Павел Филонов быстро вошёл в столичную среду нового русского искусства, особенно в круг его тогда самых радикальных борцов – Хлебникова и Маяковского. И в этой новой среде стал в ряду не эпигонов, а изобретателей.
Собственно, главное, фундаментальное, революционное изобретение в области изобразительного художественного языка было совершенно задолго до Филонова – французскими импрессионистами. Вся изобразительная история человечества до них вступала в сделки с цветом и формой вещей. Если считалось, что помидор красный и что крест на церкви – крестообразный и золотой, то они и рисовались художниками так, чтобы изображение их опознавалось быстро и просто, независимо от того, что художники и все окружающие – сквозь свет, пьянь и туман – видели на самом деле: красным, крестообразным и золотым.
Именно импрессионисты показали, что в природе и, значит, в искусстве «привязанного» к предмету цвета нет, нет и несомненного предмета: они предполагаются, но изображаться должны так, как живут в сознании, зрении зрителя в зависимости от дистанции между ним и предметом. И в пуантилизме дошли до предельного расчленения цвета и формы до изобразительных «молекул». В ХХ веке сезаннисты и кубисты предельно разрушили и формы, врезая в любой объём его невидимое измерение, вторую жизнь предмета, которую художнику мог бы рассказать его сосед, смотрящий на предметы с иной, неведомой стороны.
Так и «аналитическое» искусство Павла Филонова – объявило и показало, что под «кожей» цвета и предмета есть иная жизнь формы-цвета, что видимая «форма [буквально] изобретается» зрителями и художниками, как и любым человеком. Что всё кругом – от формы до цвета – изобретение, идущее после разрушения формы и снятия «кожи» цвета. Так простой человек с социального дна художнически понял самое главное в том, что к концу ХХ века узнало о себе человеческое знание. Интересно, что посткрестьянская природа Филонова, купеческая природа другого великого аналитика живого слова Алексея Ремизова, крестьянское происхождение Сергея Есенина, приведшего живую русскую крестьянскую речь в поэзию, равно выросли в «отходнической» Москве, где сделали фактами высокой общенациональной культуры своё рязанско-тульское прошлое. Мне понятна и дорога эта моя общая с ними личная и этнографическая тульско-рязанская народная природа.

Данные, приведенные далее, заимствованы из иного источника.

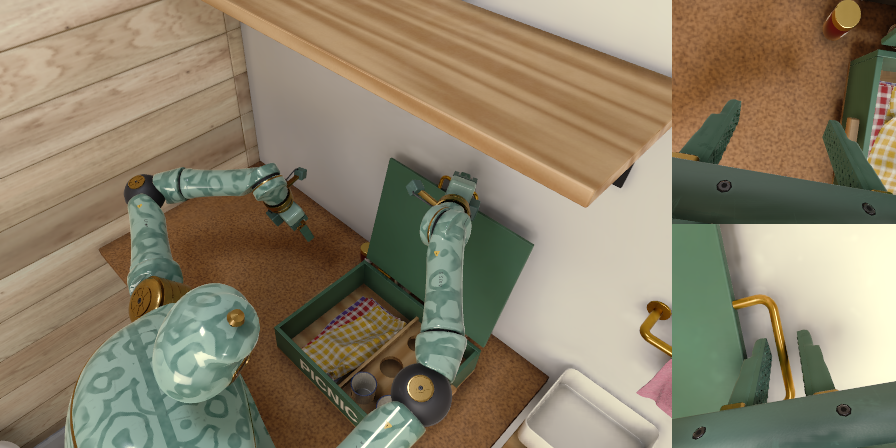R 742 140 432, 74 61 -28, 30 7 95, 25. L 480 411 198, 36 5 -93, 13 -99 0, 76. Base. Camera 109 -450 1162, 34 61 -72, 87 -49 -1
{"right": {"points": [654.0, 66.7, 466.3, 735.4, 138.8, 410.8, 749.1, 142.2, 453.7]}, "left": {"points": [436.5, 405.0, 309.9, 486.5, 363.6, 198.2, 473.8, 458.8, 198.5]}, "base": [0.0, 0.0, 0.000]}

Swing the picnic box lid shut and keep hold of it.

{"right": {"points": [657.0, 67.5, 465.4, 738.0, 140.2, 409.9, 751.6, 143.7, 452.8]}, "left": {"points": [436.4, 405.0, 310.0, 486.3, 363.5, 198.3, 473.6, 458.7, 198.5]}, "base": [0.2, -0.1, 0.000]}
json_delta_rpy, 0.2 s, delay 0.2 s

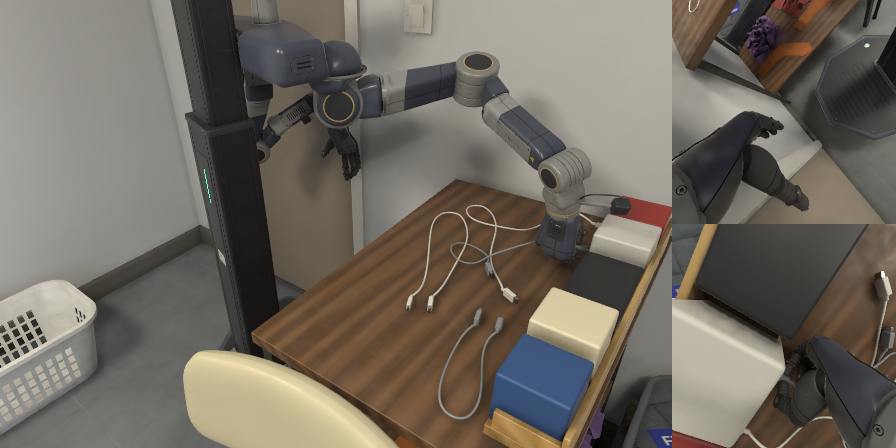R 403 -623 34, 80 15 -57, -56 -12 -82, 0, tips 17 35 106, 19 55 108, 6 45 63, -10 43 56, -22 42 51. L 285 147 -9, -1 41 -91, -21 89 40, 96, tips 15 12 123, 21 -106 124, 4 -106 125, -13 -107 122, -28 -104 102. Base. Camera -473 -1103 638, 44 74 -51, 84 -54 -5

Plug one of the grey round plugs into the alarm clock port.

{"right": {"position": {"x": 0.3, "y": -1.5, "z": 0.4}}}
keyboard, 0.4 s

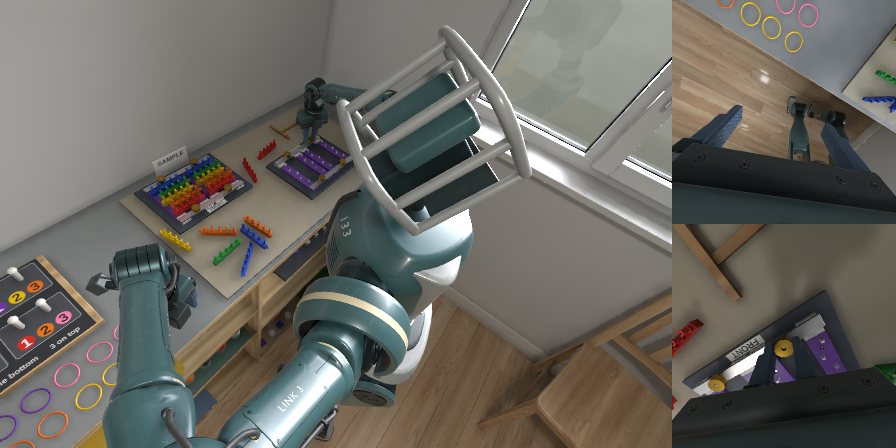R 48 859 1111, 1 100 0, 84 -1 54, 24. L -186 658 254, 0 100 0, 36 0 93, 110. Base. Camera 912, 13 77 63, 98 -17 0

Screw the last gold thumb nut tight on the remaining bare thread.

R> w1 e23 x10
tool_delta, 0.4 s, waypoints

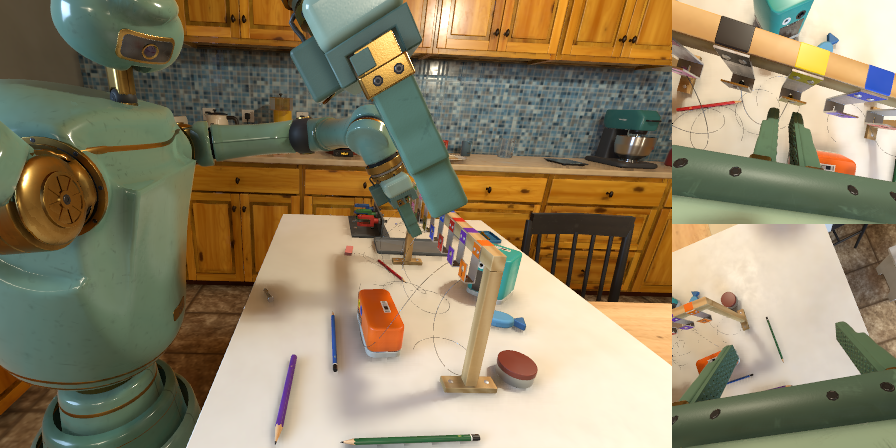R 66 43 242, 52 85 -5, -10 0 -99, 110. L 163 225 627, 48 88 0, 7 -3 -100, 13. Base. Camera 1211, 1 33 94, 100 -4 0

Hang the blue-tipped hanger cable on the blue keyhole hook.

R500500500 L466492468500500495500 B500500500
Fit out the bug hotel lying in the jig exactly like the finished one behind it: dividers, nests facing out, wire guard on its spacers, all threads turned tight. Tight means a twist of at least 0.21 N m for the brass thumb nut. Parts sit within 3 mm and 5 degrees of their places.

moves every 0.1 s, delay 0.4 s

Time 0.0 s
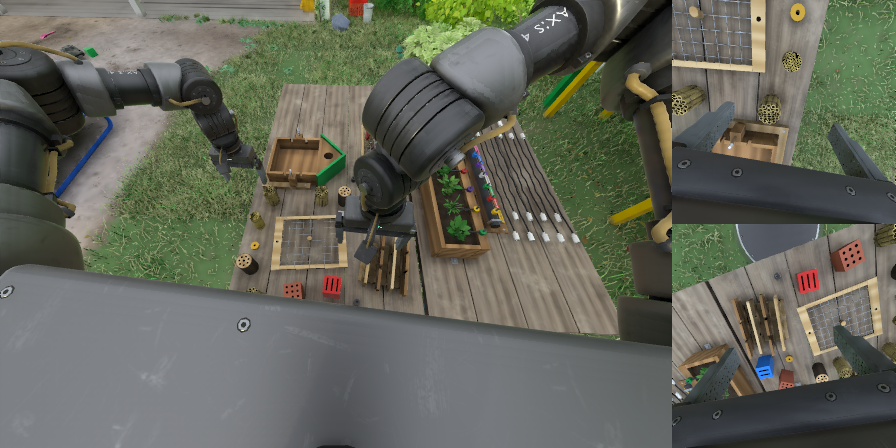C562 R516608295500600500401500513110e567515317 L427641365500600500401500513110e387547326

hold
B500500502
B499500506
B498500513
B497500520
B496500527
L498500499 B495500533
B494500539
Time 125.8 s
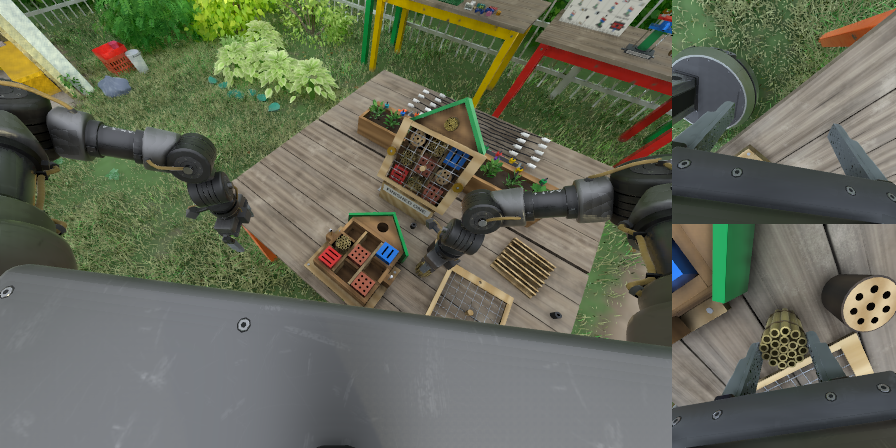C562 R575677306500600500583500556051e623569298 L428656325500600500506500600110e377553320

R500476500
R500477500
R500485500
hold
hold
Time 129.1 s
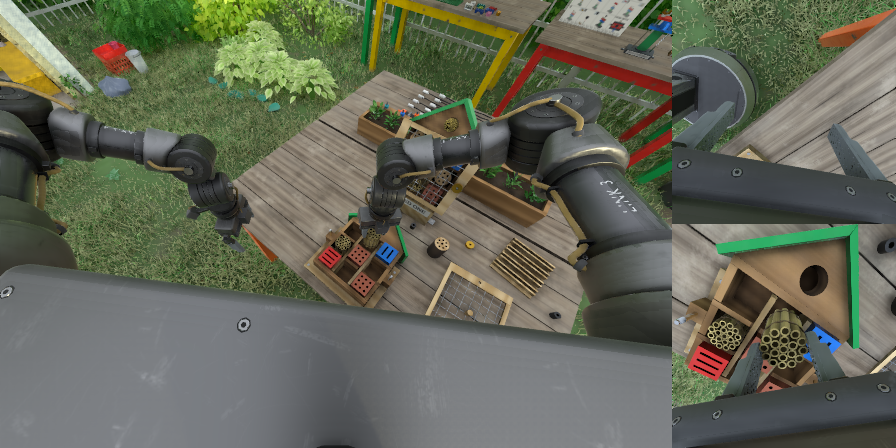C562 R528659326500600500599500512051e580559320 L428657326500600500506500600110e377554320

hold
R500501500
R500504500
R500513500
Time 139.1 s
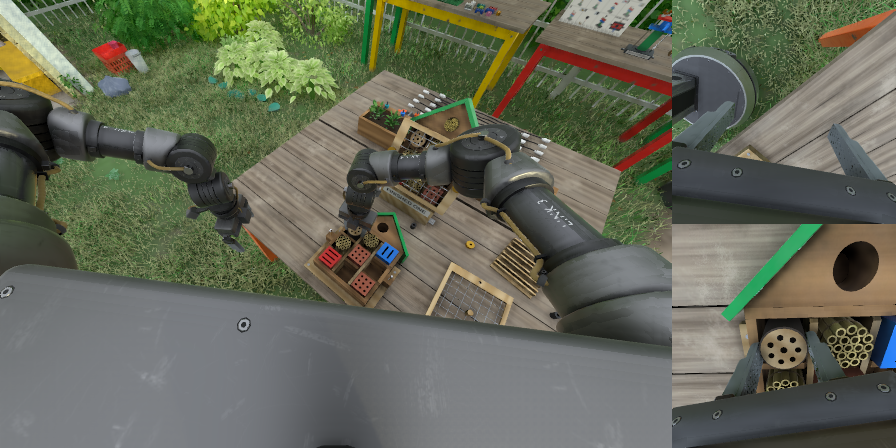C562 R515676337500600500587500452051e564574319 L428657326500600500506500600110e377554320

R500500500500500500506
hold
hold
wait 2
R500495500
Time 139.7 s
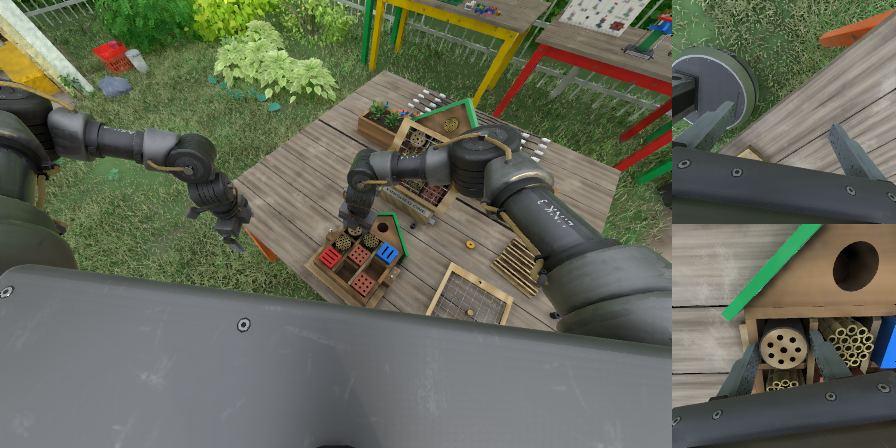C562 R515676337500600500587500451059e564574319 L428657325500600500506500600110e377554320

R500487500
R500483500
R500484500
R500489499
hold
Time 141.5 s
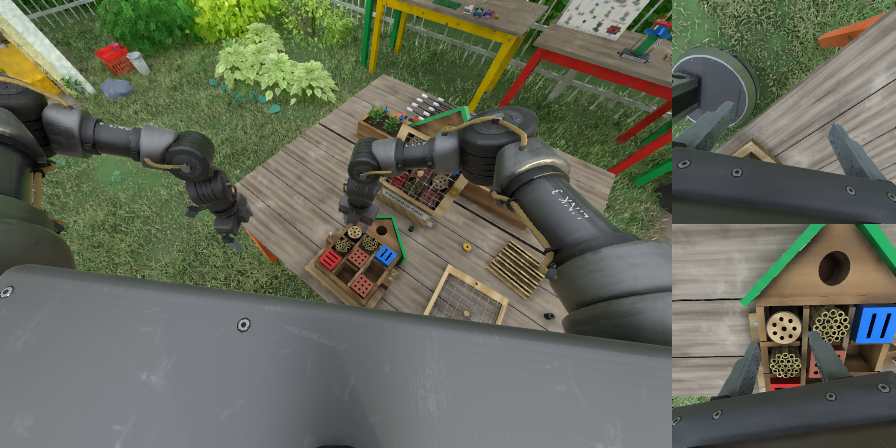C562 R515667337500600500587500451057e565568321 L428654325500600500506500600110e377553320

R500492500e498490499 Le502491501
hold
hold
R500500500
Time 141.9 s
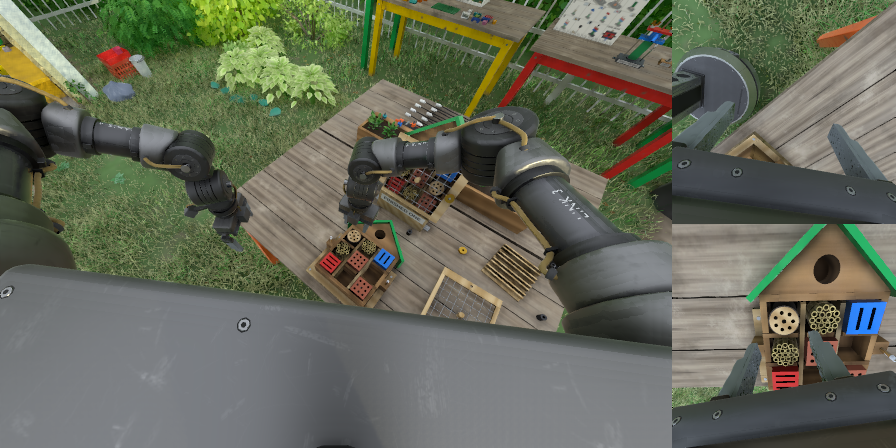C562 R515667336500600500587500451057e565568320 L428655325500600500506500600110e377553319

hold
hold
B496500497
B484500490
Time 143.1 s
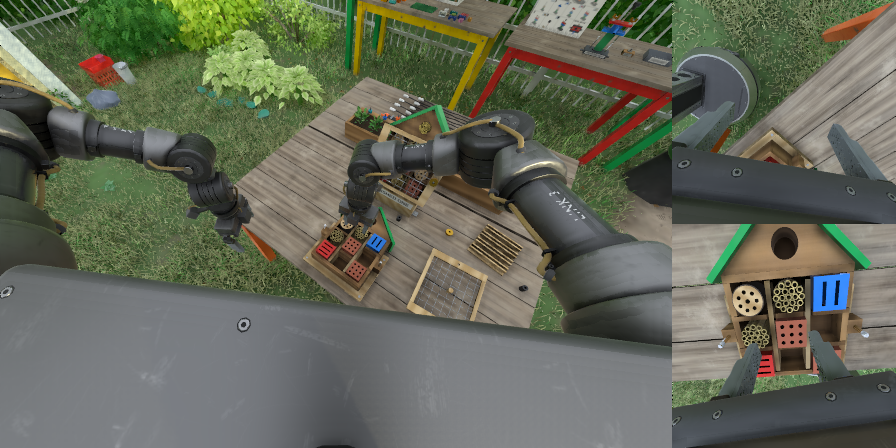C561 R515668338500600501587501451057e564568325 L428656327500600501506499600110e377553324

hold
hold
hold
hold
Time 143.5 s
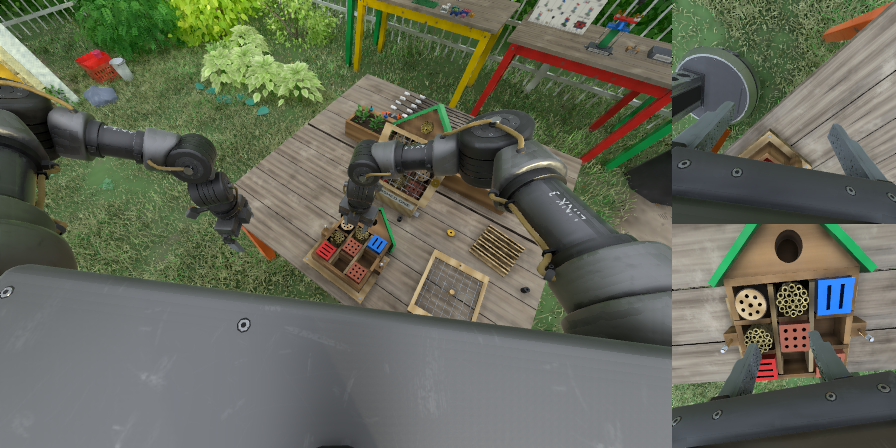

Ещё интересней и важней то, что поклонник Филонова из его футуристической среды, великий теоретик литературы, петербургский профессорский сын Виктор Шкловский точно так же препарировал смыслы слов и образов, чем и создал тот язык гуманитарной науки, на котором сейчас говорит половина гуманитарного человечества. Это значит, что Филонов невольно реализовал мечту старых русских гениев о том, что только подлинно национальная русская культура становится общечеловеческой и вселенской.
Филонов воевал рядовым в Первую мировую войну, делал революцию и был революционным вождём-командиром. Он прямо делал Советскую власть в изобразительном искусстве и, конечно же, был бескомпромиссным коммунистом. Именно поэтому, когда имя и школа Филонова достигли зрелости, он сам отказался от компромиссов и все 1930-е годы столпнически голодал, нестяжательски отказывался от денег. И – разделив жизнь и смерть со своим народом – умер от голода в блокадном Ленинграде 3 декабря 1941 года.
Тридцать, а по сути пятьдесят лет продолжалось официальное забвение Филонова в СССР и, следовательно, в мире: его коммунизм был слишком труден для его пропаганды и контрпропаганды. Я помню впечатление от первого альбома-каталога «возвращённого» Филонова в конце 1980-х, когда официальный советский коммунизм уже задыхался и предавал сам себя, не имея ни пафоса, ни аргументов: Филонов был очень труден и, прямо сказать, неуместен в той «перестройке». Он, одна из жертв сталинизма, должен был бы находить себе дополнительные стимулы в разоблачениях. А он – презирал их вместе с их разоблачениями.